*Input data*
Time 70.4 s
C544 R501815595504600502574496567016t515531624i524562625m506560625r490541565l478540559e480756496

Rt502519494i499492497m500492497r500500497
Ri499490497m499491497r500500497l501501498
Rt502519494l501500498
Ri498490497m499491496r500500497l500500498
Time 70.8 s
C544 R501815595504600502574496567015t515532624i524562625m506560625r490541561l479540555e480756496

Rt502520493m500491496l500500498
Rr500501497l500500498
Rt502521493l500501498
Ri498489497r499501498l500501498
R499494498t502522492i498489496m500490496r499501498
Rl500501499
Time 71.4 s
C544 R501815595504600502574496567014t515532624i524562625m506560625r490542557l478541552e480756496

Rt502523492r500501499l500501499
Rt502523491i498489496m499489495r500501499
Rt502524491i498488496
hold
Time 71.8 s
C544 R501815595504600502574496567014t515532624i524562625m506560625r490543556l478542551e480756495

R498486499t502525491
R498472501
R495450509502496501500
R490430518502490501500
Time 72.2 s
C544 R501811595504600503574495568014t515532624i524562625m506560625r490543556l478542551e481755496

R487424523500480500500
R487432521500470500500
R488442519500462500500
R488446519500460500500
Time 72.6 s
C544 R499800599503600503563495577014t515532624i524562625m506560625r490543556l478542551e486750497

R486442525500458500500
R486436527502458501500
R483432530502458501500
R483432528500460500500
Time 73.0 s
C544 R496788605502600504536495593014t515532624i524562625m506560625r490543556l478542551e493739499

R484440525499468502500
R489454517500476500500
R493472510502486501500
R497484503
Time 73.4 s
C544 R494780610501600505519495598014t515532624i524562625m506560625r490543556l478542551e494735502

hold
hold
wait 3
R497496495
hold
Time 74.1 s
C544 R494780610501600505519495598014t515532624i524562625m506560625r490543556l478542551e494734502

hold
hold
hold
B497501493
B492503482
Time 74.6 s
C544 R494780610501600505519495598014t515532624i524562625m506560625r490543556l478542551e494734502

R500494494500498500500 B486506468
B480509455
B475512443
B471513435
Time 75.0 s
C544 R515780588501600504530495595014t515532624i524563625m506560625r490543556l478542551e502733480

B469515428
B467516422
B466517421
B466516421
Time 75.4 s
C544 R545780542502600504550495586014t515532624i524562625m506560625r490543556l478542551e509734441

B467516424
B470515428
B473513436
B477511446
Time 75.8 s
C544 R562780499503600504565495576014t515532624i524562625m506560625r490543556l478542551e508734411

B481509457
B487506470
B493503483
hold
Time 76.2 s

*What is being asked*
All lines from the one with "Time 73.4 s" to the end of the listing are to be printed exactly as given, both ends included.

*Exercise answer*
Time 73.4 s
C544 R494780610501600505519495598014t515532624i524562625m506560625r490543556l478542551e494735502

hold
hold
wait 3
R497496495
hold
Time 74.1 s
C544 R494780610501600505519495598014t515532624i524562625m506560625r490543556l478542551e494734502

hold
hold
hold
B497501493
B492503482
Time 74.6 s
C544 R494780610501600505519495598014t515532624i524562625m506560625r490543556l478542551e494734502

R500494494500498500500 B486506468
B480509455
B475512443
B471513435
Time 75.0 s
C544 R515780588501600504530495595014t515532624i524563625m506560625r490543556l478542551e502733480

B469515428
B467516422
B466517421
B466516421
Time 75.4 s
C544 R545780542502600504550495586014t515532624i524562625m506560625r490543556l478542551e509734441

B467516424
B470515428
B473513436
B477511446
Time 75.8 s
C544 R562780499503600504565495576014t515532624i524562625m506560625r490543556l478542551e508734411

B481509457
B487506470
B493503483
hold
Time 76.2 s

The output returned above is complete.